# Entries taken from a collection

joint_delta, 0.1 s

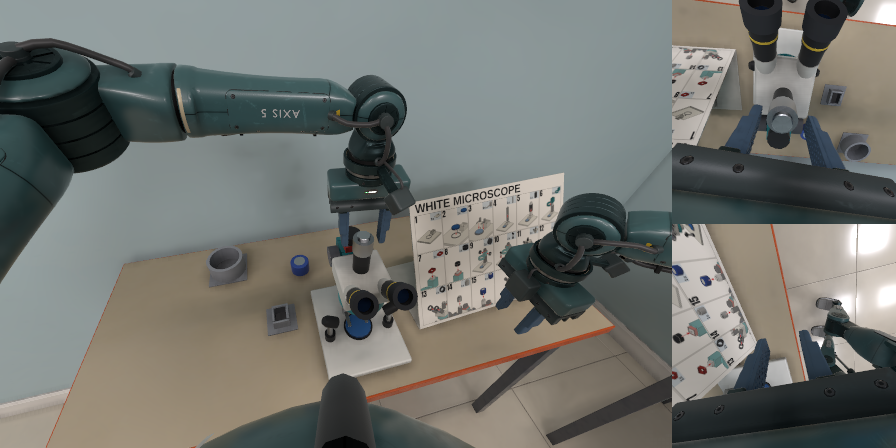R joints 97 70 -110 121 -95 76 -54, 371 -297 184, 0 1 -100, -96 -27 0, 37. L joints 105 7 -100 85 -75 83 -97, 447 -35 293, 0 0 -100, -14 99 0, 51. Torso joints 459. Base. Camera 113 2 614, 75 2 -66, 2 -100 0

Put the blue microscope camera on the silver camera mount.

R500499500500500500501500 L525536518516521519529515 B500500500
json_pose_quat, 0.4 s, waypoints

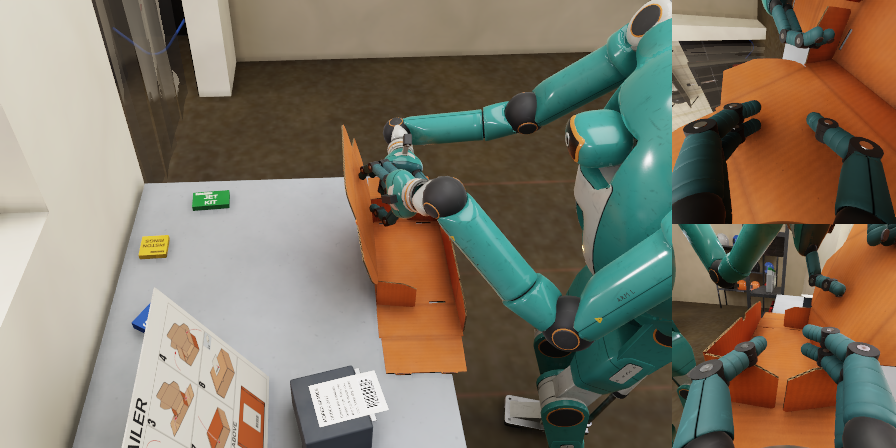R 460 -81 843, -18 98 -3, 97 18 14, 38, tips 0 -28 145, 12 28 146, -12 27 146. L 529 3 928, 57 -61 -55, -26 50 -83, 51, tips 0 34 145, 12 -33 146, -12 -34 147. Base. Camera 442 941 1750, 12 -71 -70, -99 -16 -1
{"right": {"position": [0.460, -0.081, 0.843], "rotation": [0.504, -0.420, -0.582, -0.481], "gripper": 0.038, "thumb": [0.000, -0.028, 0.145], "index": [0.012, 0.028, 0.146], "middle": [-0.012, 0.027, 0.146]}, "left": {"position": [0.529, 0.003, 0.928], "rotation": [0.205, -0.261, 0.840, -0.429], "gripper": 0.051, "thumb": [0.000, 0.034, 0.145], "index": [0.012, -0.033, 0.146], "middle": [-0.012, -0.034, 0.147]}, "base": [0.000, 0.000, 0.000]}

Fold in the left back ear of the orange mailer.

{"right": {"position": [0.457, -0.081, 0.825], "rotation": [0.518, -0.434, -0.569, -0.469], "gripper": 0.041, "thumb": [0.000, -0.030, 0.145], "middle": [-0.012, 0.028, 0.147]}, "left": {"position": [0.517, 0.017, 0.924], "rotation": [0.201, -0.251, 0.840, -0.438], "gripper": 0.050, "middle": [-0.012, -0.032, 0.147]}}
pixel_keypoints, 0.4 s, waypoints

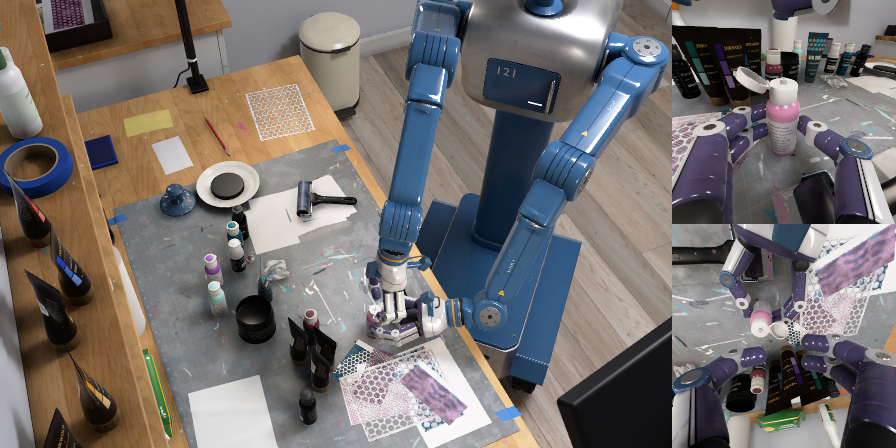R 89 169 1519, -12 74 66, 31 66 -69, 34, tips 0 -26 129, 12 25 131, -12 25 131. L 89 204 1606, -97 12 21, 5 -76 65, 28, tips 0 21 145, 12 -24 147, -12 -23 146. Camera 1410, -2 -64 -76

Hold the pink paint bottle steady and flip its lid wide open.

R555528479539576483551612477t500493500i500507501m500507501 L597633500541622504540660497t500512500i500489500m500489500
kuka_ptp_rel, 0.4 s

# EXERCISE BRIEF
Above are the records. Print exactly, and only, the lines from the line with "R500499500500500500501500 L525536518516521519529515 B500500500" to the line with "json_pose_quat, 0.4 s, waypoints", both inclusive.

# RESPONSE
R500499500500500500501500 L525536518516521519529515 B500500500
json_pose_quat, 0.4 s, waypoints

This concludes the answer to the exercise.